Чухнин дал приказ арестовать его, но матросы стали стеной и крикнули: „Не дадим трогать Сиротенко! К чертовой матери драконов!“ Чухнин уехал, но напоследок приказал снять со всех орудий на „Пантелеймоне“ ударники. Вот и глядите, какие тогда были матросы, — ровно дети. Отдали ударники, броненосец не мог стрелять — и через то погиб „Очаков“.
А Сиротенко, вечный ему покой, убили на „Очакове“. Тело его матросы подобрали на третий день в бухте и похоронили тайно за Братским кладбищем. Теперь я могилу не найду. Старый стал. У меня в глазах темная вода.
Ноябрь был в тот год тихий и теплый. Туманы да солнце, вот совсем как сейчас.
Четырнадцатого ноября я перешел на „Очаков“. Ночью, по приказанию Шмидта, мы захватили миноносцы „Свирепый“, „Гридень“ и еще три номерных миноноски.
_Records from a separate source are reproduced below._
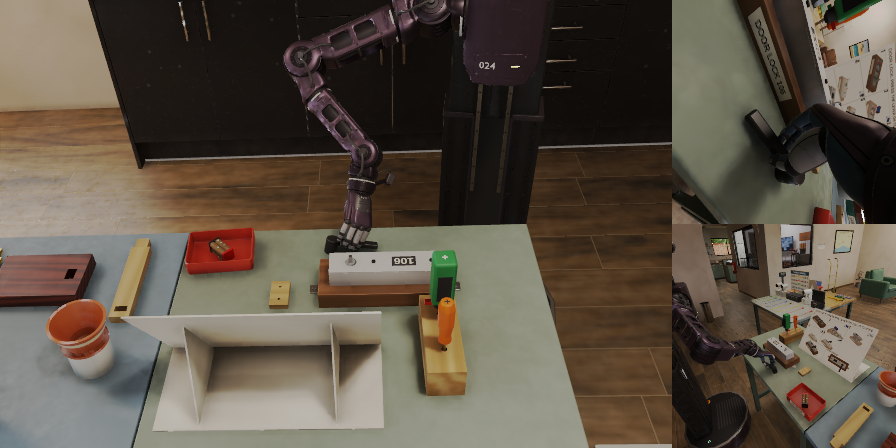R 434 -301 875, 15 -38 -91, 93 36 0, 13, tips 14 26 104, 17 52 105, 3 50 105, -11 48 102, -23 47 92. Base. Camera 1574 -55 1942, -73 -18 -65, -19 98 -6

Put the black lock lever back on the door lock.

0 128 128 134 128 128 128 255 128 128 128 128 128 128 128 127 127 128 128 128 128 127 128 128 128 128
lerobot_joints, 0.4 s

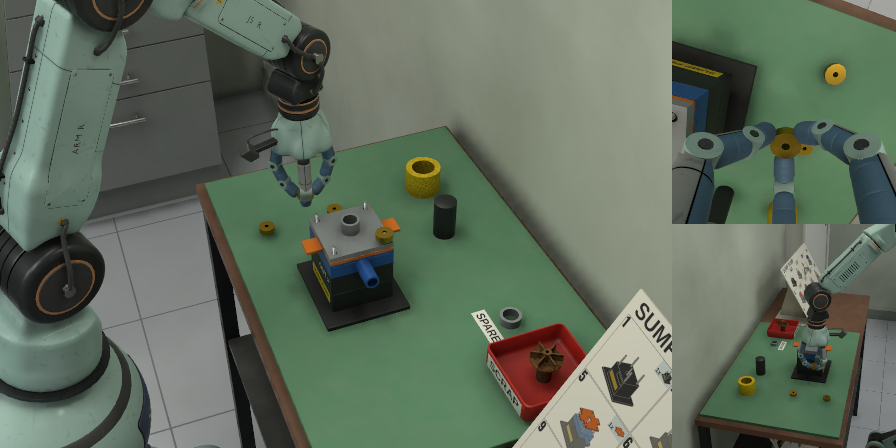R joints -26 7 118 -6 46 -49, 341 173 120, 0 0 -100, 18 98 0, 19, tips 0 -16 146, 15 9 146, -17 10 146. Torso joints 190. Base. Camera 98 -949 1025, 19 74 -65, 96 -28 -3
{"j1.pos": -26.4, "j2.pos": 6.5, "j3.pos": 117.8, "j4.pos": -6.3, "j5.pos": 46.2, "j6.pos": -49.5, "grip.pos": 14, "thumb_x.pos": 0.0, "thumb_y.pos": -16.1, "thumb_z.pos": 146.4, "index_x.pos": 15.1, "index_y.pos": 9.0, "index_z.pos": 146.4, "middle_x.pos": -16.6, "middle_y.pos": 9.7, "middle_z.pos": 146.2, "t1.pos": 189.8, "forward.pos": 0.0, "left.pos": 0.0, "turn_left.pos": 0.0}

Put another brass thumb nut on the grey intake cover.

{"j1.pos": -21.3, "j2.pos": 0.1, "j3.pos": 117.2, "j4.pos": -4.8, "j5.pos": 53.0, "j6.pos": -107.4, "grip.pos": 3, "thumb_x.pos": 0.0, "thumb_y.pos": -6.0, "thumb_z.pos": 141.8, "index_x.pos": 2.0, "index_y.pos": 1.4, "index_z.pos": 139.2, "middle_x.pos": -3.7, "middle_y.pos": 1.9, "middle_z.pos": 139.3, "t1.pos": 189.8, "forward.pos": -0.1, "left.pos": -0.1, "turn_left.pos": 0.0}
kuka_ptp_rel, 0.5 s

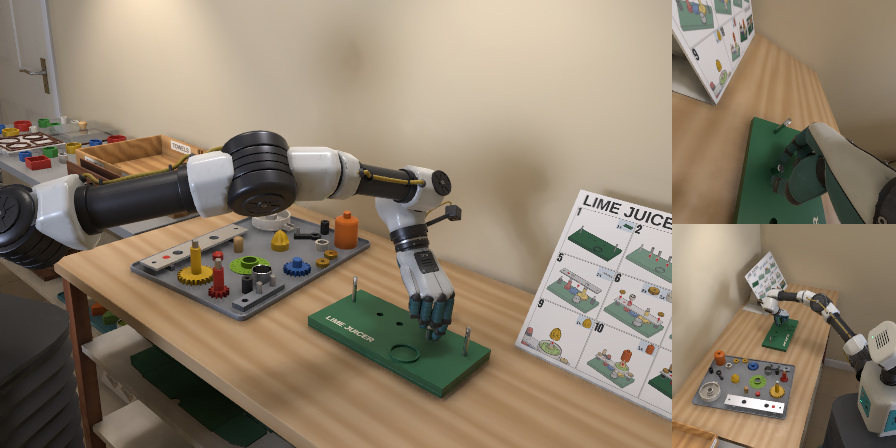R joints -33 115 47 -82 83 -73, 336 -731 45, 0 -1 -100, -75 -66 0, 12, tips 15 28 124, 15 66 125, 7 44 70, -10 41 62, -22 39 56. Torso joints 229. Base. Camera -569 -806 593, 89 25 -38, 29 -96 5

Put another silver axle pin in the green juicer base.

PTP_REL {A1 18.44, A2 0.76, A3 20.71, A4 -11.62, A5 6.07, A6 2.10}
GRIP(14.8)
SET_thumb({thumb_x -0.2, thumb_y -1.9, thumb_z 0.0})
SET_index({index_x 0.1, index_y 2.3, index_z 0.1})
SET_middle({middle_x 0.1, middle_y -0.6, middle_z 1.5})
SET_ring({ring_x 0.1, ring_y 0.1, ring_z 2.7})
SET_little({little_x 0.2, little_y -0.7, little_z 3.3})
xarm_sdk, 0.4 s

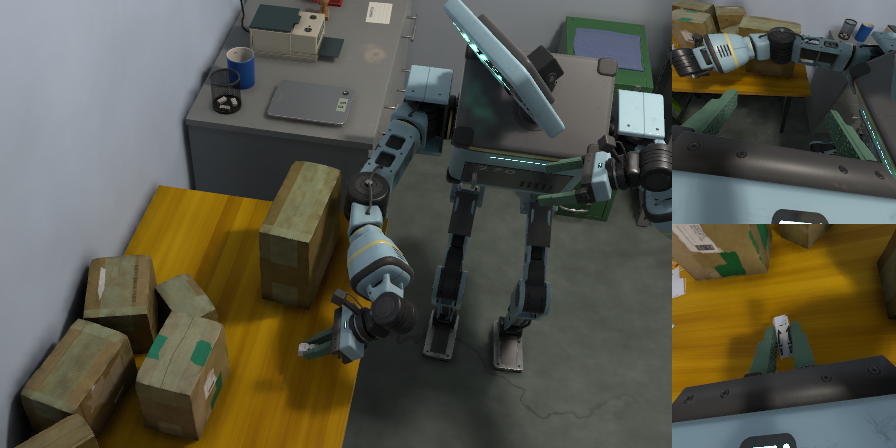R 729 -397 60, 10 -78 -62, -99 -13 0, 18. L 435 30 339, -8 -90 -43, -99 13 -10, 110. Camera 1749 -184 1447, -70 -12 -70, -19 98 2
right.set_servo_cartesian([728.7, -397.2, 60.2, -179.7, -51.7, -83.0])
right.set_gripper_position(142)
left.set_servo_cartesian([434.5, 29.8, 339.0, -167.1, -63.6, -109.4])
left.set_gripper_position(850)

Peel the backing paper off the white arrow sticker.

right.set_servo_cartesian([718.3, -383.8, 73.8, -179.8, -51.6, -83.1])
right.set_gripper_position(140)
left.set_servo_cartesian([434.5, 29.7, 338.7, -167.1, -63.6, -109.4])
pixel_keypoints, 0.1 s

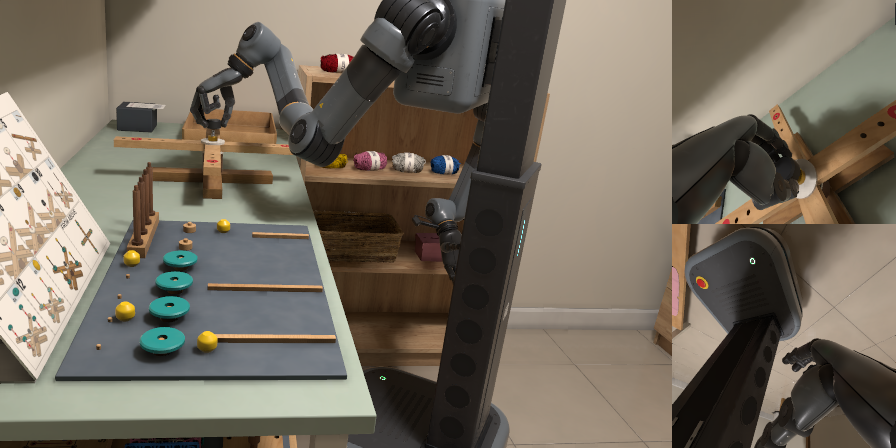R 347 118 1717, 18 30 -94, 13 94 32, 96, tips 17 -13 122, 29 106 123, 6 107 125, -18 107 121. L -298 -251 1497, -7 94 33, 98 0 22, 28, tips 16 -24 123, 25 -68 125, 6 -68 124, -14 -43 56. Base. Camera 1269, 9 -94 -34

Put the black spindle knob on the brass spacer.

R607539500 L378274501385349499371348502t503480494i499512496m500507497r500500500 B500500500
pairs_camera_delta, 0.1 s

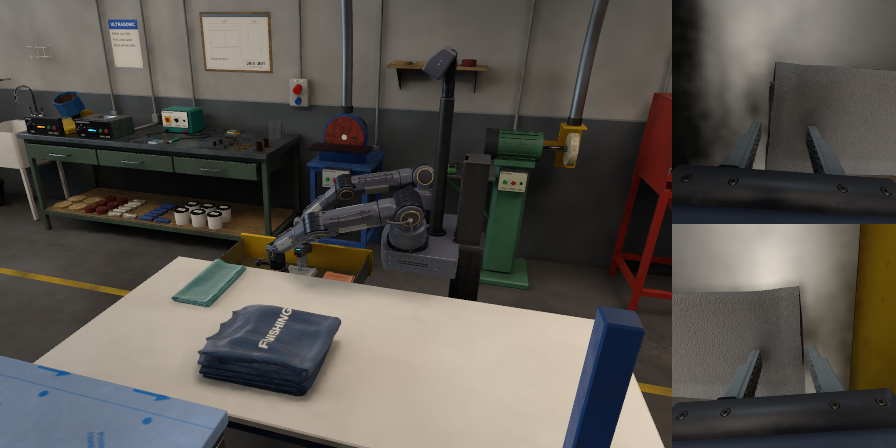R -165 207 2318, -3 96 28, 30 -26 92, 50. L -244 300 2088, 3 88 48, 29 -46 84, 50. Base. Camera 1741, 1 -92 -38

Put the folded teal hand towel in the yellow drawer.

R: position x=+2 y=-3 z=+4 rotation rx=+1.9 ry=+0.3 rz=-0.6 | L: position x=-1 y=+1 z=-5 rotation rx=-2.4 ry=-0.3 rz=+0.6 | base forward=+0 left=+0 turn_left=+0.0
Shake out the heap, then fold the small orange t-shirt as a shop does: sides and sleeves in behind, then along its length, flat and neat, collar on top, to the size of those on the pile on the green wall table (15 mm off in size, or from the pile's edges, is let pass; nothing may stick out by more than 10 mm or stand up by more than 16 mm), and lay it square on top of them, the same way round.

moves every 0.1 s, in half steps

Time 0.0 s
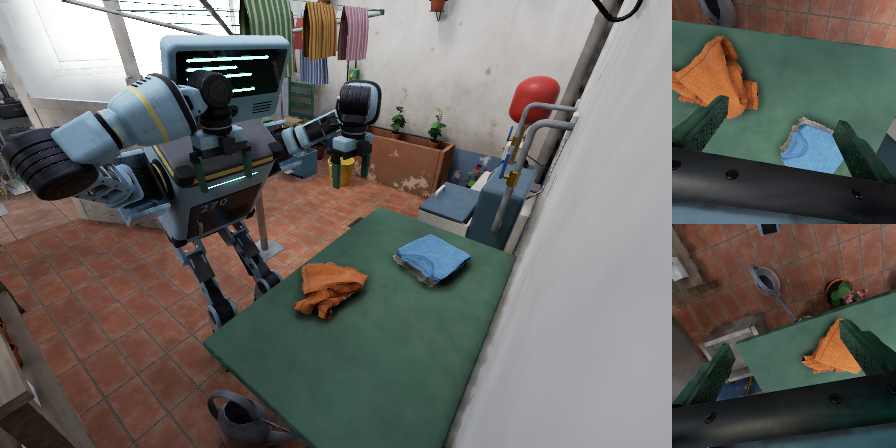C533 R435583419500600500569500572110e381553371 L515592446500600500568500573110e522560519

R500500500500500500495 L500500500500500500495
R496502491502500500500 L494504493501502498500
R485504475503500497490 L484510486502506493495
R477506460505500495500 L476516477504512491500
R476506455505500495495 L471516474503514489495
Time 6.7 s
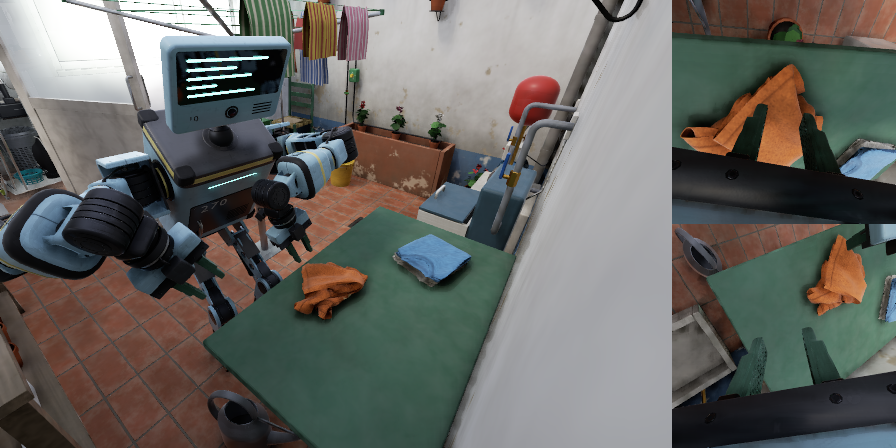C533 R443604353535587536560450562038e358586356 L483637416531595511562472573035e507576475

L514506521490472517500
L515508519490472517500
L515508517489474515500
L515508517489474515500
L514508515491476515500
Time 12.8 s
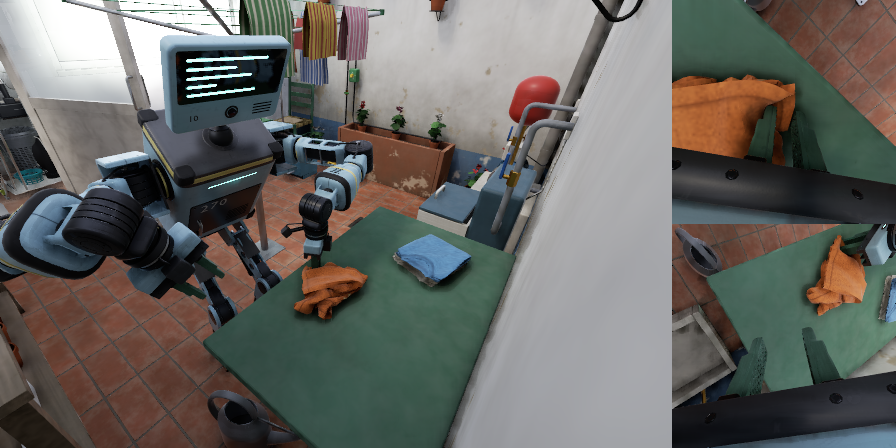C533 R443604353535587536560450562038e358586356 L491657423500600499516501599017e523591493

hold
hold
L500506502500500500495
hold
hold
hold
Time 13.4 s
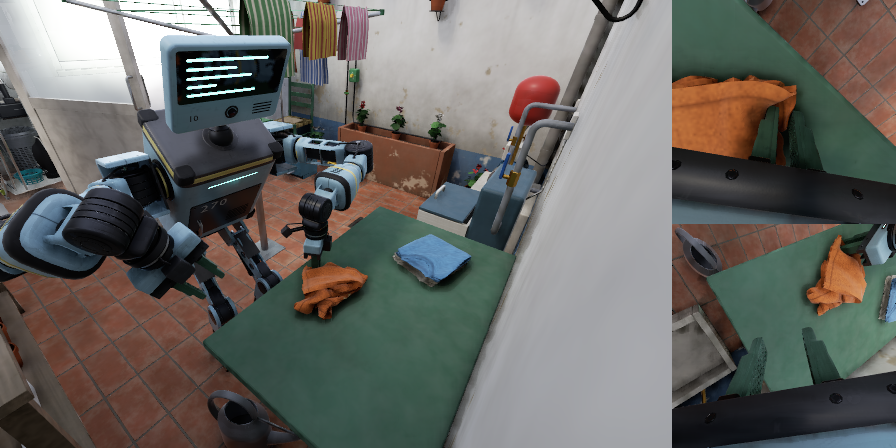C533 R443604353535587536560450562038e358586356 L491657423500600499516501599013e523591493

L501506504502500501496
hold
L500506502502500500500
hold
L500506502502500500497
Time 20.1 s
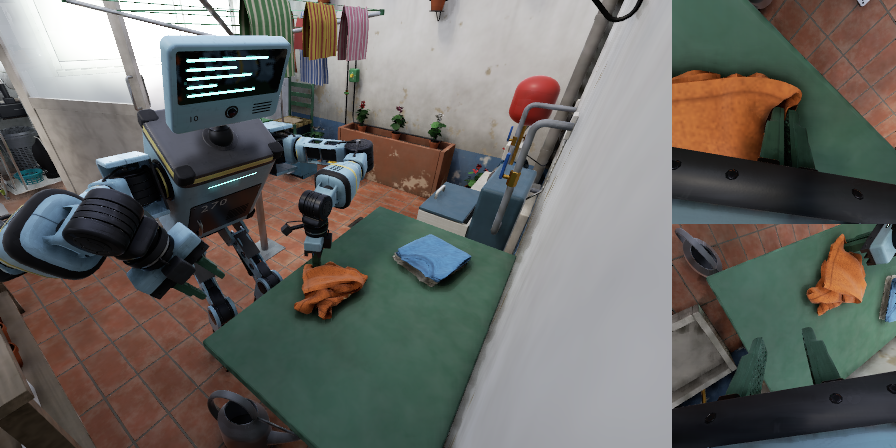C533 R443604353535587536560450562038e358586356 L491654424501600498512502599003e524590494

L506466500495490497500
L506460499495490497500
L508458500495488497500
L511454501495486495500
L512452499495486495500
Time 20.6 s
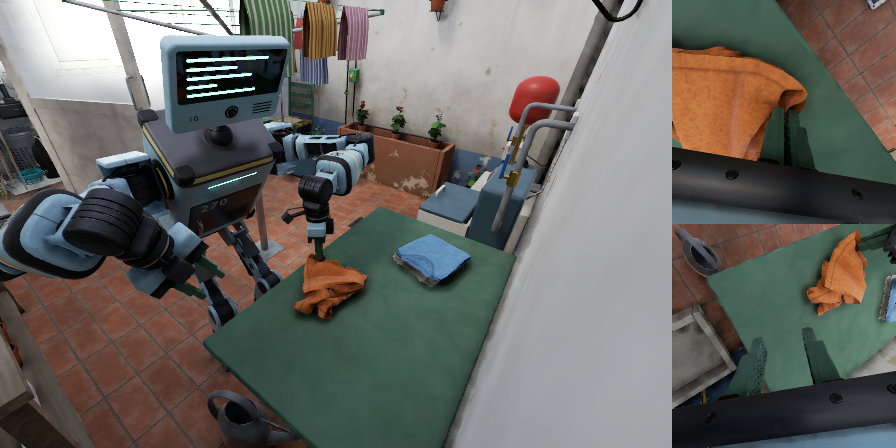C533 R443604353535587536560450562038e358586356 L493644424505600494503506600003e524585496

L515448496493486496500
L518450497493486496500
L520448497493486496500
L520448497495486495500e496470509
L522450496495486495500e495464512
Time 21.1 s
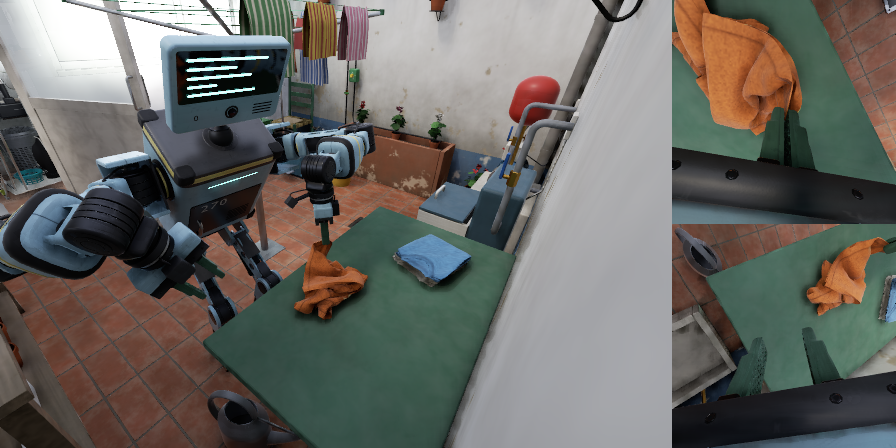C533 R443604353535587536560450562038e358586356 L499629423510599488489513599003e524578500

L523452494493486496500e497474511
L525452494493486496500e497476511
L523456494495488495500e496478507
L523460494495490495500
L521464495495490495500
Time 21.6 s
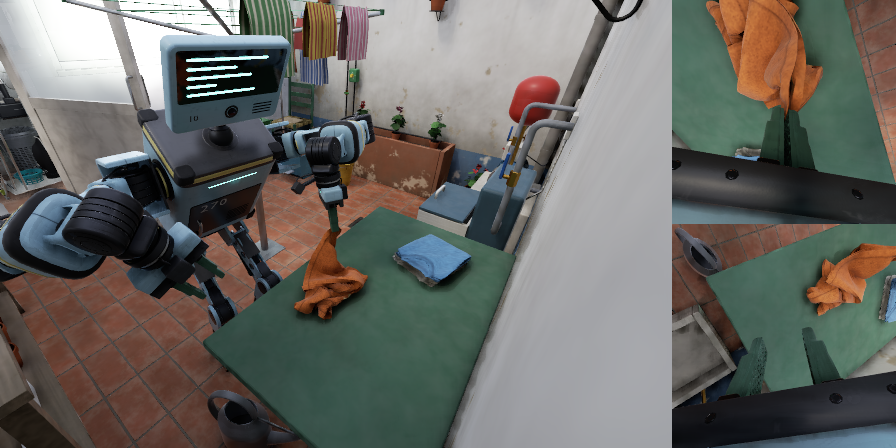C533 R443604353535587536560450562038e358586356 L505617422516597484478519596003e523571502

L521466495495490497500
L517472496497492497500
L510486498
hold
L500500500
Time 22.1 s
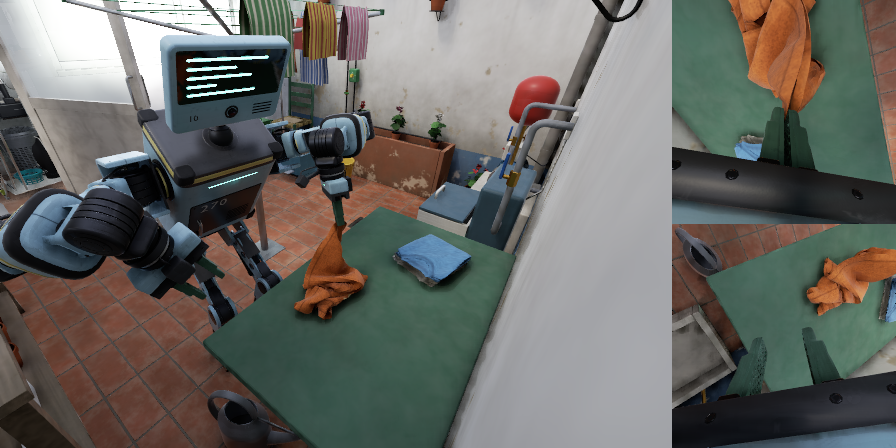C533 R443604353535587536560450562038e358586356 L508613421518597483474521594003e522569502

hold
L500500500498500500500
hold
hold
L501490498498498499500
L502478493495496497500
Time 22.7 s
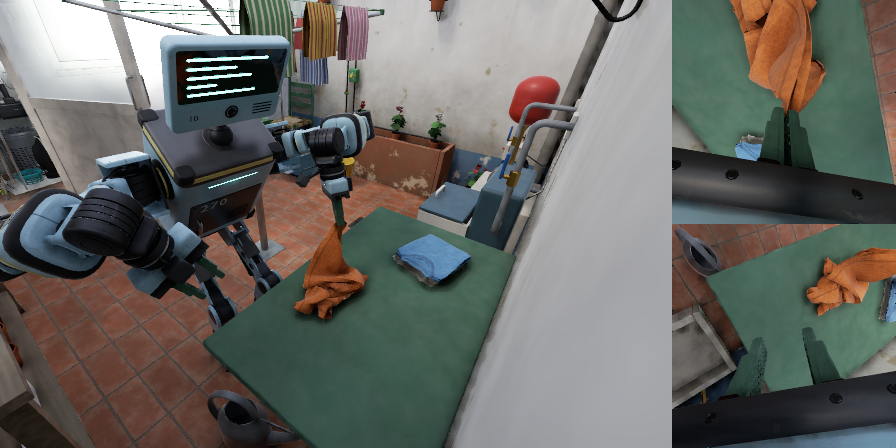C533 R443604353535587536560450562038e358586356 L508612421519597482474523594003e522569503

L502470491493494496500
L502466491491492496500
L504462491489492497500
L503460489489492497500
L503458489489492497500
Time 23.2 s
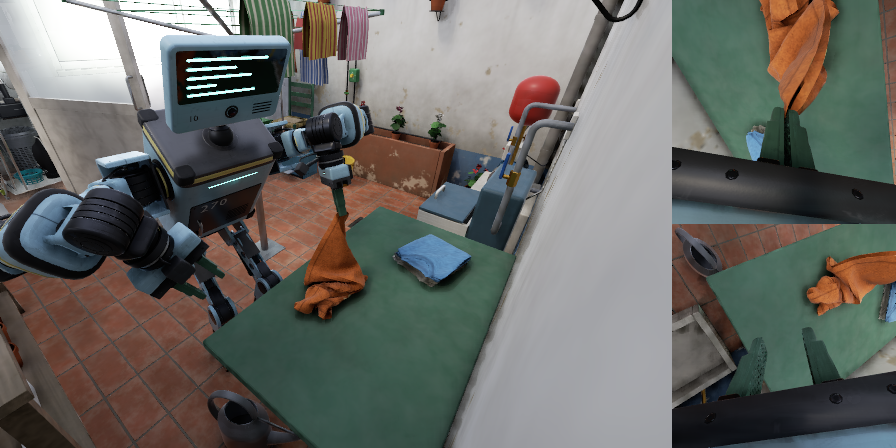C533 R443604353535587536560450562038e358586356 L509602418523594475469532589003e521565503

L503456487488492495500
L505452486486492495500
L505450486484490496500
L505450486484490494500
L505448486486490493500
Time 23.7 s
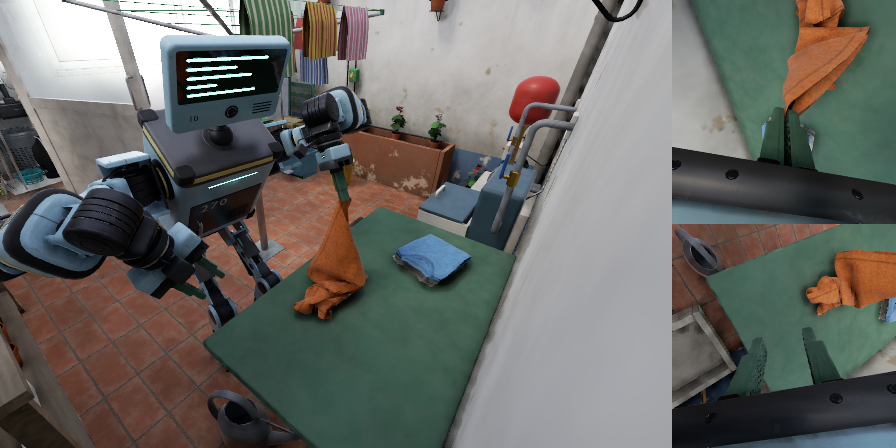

Прошел слух, что Чухнин собрался бежать в Одессу на своей яхте „Эреклик“. Шмидт послал нас на „Свирепом“ в море сторожить „Эреклик“, а в случае, если заметим, потопить его миной. Однако Чухнин не удрал.
На другой день утром на „Очакове“ подняли красный флаг и сигнал: „Командую флотом. Шмидт“.
Все пять миноносцев ответили сигналом: „Ясно вижу“ — и от себя подняли красные флаги.
Человек я не больно грамотный, и нету у меня ума рассказывать вам, до чего радовались матросы.
Играла музыка. Команды выстроились на шканцах. Мы открыто стояли перед всем флотом, кидали в воздух бескозырки и кричали „ура“.
Шмидт спустился на „Свирепый“ и пошел малым ходом до царской эскадры.
Бесстрашный был человек. Каждый офицер мог его убить в упор из нагана.
„Свирепый“ подходил борт к борту броненосцев, и Шмидт кричал матросам: „Товарищи, мы поднялись за правое дело! Присоединяйтесь к нам!“
Матросы кричали „ура“ и плакали. Да от того крика не было нам никакой поддержки, потому на всех кораблях матросов загнали в трюмы и они кричали не на палубах, а за стальными бортами. На палубах остались одни офицеры.
Берега бухты были черные от народа, — страшно было смотреть. С берегов весь город кричал нам „ура“.
Так Шмидт обошел эскадру, и ни один корабль, не считая „Пантелеймона“, не осмелел, чтобы восстать. А от „Пантелеймона“ — я уже вам раз сказал — не было толку. Орудия у него не работали. Тогда Шмидт пошел на миноносце к тому чертову „Пруту“, плавучей тюрьме. Там сидели потемкинцы. Шмидт сбил замки с камер и освободил всех.
Шмидт поворотился на „Очаков“, созвал команду и поднялся на мостик. Я стоял рядом и крепко за него опасался, — человек весь дрожал. Гнев на эскадру был в нем такой, что он долго не мог говорить.
Потом наконец заговорил. Частник мигнул мне, чтобы я, значит, поглядывал за ним и в случае чего поддержал.
Что он говорил, я в точности не помню. „Хотя мы остались совершенно одни, все равно будем биться до самой смерти. Не думал я, что кругом нас столько темного и жалкого люда. Будь он навеки проклят, рабский город!“
Тут он показал рукой на Севастополь, и с ним приключился припадок. Он бился, как малый ребенок. Я крепко держал его, чтобы он не упал на палубу и себя не покалечил.
Мы снесли его в каюту. Я находился при нем, пока все не прошло. И такая взяла меня злоба на людей: что сделали с человеком, и каким человеком! Я готов был своими руками поубивать арестованных офицеров, что сидели у нас на „Очакове“.